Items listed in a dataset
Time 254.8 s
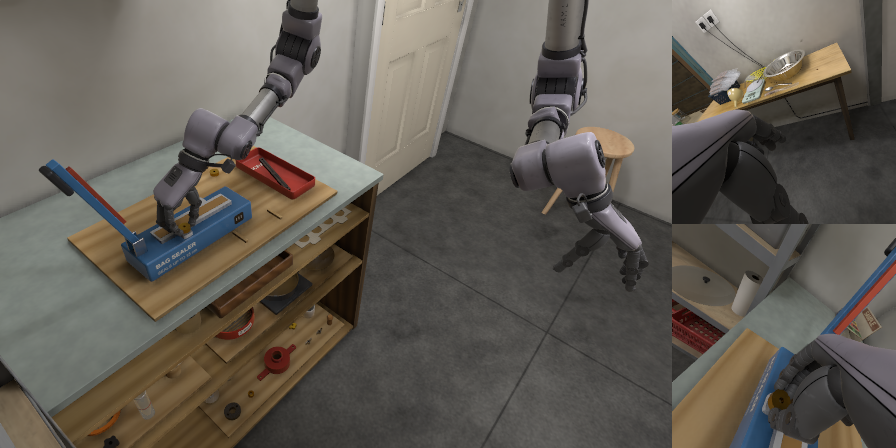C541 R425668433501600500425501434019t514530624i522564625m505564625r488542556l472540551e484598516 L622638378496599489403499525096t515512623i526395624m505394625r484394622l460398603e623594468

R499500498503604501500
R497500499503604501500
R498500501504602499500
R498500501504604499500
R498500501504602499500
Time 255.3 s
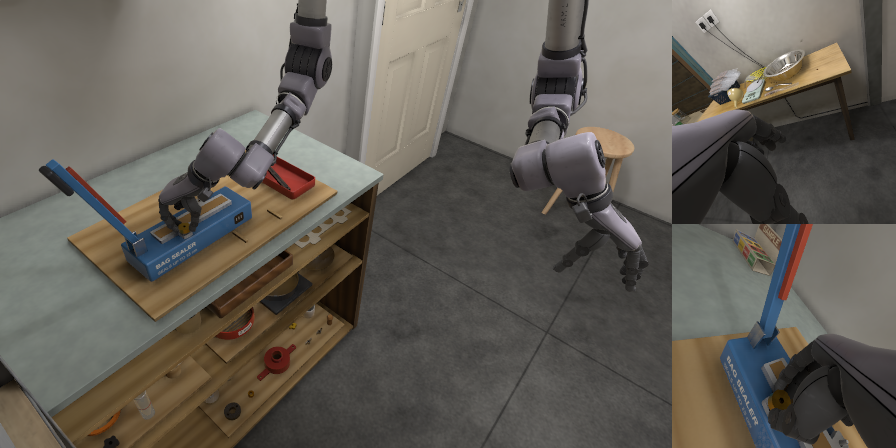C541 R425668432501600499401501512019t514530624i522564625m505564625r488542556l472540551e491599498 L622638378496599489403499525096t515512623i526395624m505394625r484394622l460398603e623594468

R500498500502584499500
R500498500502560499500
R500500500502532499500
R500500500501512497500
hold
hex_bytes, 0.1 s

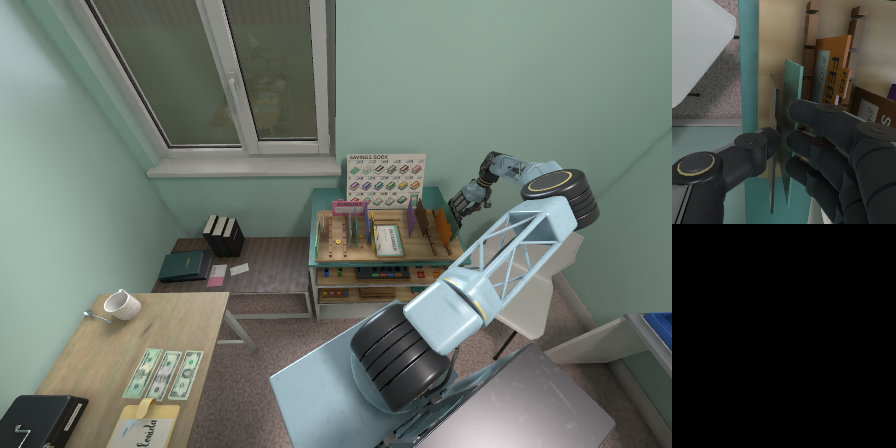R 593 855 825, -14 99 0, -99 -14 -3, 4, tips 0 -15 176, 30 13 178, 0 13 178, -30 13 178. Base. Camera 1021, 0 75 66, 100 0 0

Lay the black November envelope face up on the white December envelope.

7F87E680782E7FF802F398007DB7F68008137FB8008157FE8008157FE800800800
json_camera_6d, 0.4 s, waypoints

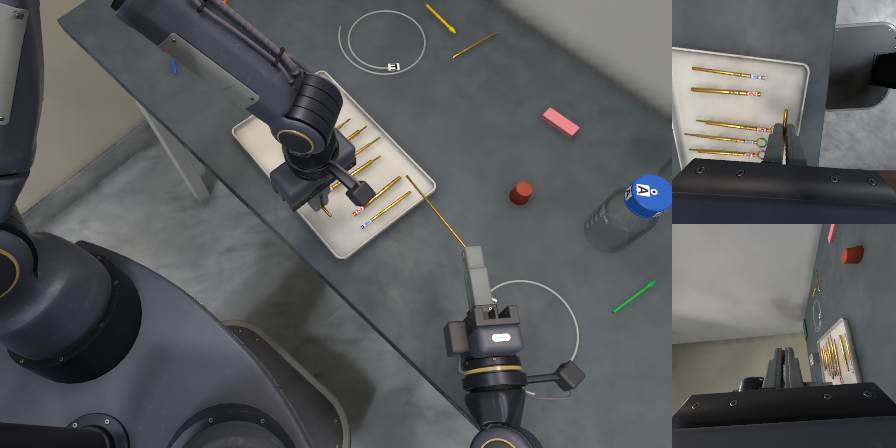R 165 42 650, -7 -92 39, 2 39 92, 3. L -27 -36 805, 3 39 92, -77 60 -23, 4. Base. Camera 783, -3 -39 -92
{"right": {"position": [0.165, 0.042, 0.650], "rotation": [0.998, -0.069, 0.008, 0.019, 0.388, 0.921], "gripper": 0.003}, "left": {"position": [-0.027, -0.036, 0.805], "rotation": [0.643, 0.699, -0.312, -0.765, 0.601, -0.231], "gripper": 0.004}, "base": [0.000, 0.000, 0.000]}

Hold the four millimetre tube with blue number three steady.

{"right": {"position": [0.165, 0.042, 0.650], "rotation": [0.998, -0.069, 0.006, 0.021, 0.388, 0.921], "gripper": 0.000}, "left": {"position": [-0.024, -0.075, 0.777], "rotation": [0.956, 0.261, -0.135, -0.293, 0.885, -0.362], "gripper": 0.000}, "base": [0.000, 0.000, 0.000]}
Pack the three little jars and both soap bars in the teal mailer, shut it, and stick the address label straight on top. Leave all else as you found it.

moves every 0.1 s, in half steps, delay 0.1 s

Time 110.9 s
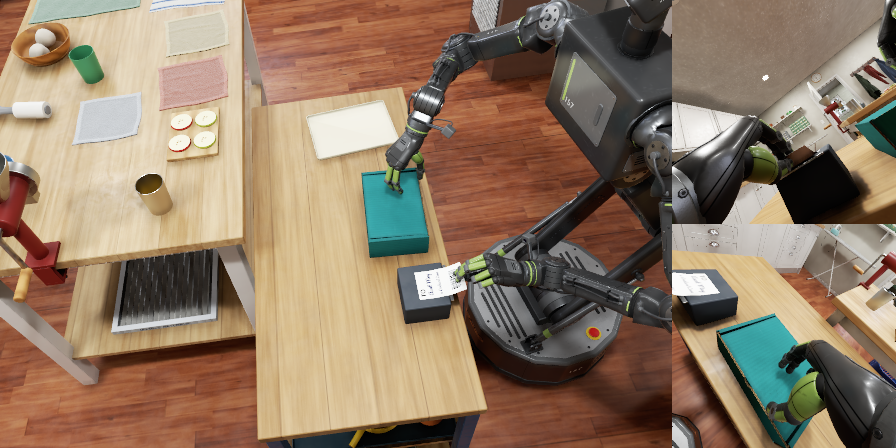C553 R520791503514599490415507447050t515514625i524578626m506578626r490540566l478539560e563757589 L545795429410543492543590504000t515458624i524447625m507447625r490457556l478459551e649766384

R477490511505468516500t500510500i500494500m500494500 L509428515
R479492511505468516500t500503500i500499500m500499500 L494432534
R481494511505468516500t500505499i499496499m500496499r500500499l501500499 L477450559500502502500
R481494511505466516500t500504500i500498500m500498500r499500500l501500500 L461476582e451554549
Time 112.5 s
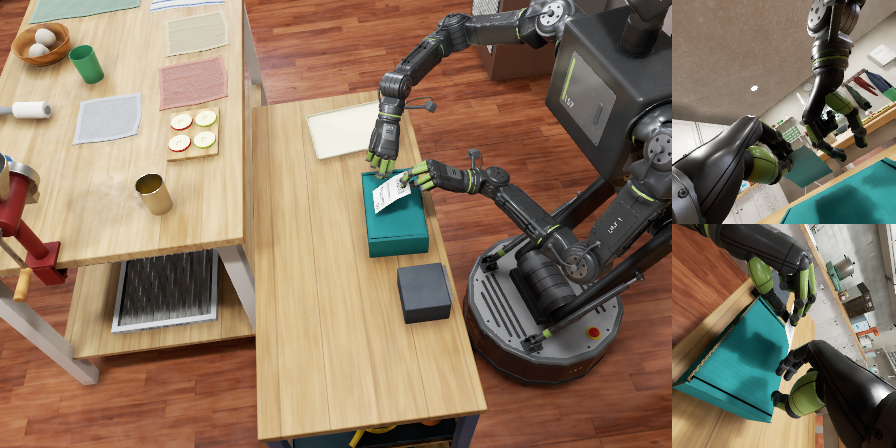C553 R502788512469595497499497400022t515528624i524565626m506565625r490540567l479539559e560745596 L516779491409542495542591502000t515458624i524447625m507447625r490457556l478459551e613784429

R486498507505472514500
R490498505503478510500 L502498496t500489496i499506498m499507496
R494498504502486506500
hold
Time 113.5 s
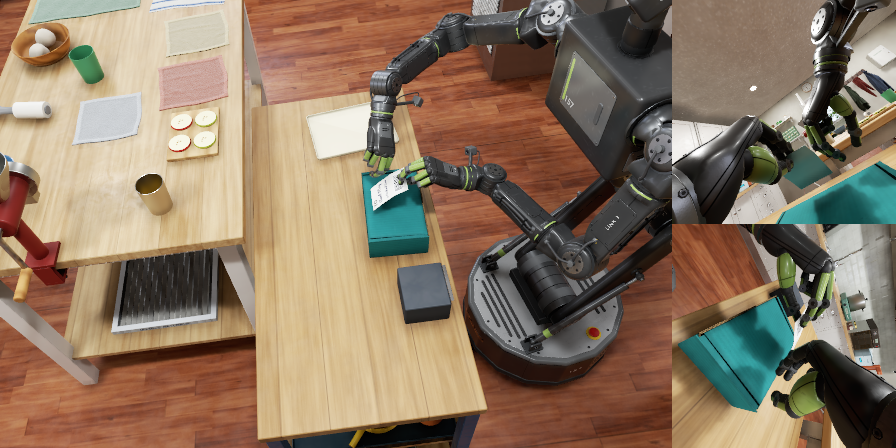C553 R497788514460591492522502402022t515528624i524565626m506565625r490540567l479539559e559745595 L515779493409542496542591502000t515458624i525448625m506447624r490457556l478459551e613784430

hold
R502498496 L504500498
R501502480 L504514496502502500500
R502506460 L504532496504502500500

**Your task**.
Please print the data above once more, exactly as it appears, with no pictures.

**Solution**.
Time 254.8 s
C541 R425668433501600500425501434019t514530624i522564625m505564625r488542556l472540551e484598516 L622638378496599489403499525096t515512623i526395624m505394625r484394622l460398603e623594468

R499500498503604501500
R497500499503604501500
R498500501504602499500
R498500501504604499500
R498500501504602499500
Time 255.3 s
C541 R425668432501600499401501512019t514530624i522564625m505564625r488542556l472540551e491599498 L622638378496599489403499525096t515512623i526395624m505394625r484394622l460398603e623594468

R500498500502584499500
R500498500502560499500
R500500500502532499500
R500500500501512497500
hold
hex_bytes, 0.1 s

R 593 855 825, -14 99 0, -99 -14 -3, 4, tips 0 -15 176, 30 13 178, 0 13 178, -30 13 178. Base. Camera 1021, 0 75 66, 100 0 0

Lay the black November envelope face up on the white December envelope.

7F87E680782E7FF802F398007DB7F68008137FB8008157FE8008157FE800800800
json_camera_6d, 0.4 s, waypoints

R 165 42 650, -7 -92 39, 2 39 92, 3. L -27 -36 805, 3 39 92, -77 60 -23, 4. Base. Camera 783, -3 -39 -92
{"right": {"position": [0.165, 0.042, 0.650], "rotation": [0.998, -0.069, 0.008, 0.019, 0.388, 0.921], "gripper": 0.003}, "left": {"position": [-0.027, -0.036, 0.805], "rotation": [0.643, 0.699, -0.312, -0.765, 0.601, -0.231], "gripper": 0.004}, "base": [0.000, 0.000, 0.000]}

Hold the four millimetre tube with blue number three steady.

{"right": {"position": [0.165, 0.042, 0.650], "rotation": [0.998, -0.069, 0.006, 0.021, 0.388, 0.921], "gripper": 0.000}, "left": {"position": [-0.024, -0.075, 0.777], "rotation": [0.956, 0.261, -0.135, -0.293, 0.885, -0.362], "gripper": 0.000}, "base": [0.000, 0.000, 0.000]}
Pack the three little jars and both soap bars in the teal mailer, shut it, and stick the address label straight on top. Leave all else as you found it.

moves every 0.1 s, in half steps, delay 0.1 s

Time 110.9 s
C553 R520791503514599490415507447050t515514625i524578626m506578626r490540566l478539560e563757589 L545795429410543492543590504000t515458624i524447625m507447625r490457556l478459551e649766384

R477490511505468516500t500510500i500494500m500494500 L509428515
R479492511505468516500t500503500i500499500m500499500 L494432534
R481494511505468516500t500505499i499496499m500496499r500500499l501500499 L477450559500502502500
R481494511505466516500t500504500i500498500m500498500r499500500l501500500 L461476582e451554549
Time 112.5 s
C553 R502788512469595497499497400022t515528624i524565626m506565625r490540567l479539559e560745596 L516779491409542495542591502000t515458624i524447625m507447625r490457556l478459551e613784429

R486498507505472514500
R490498505503478510500 L502498496t500489496i499506498m499507496
R494498504502486506500
hold
Time 113.5 s
C553 R497788514460591492522502402022t515528624i524565626m506565625r490540567l479539559e559745595 L515779493409542496542591502000t515458624i525448625m506447624r490457556l478459551e613784430

hold
R502498496 L504500498
R501502480 L504514496502502500500
R502506460 L504532496504502500500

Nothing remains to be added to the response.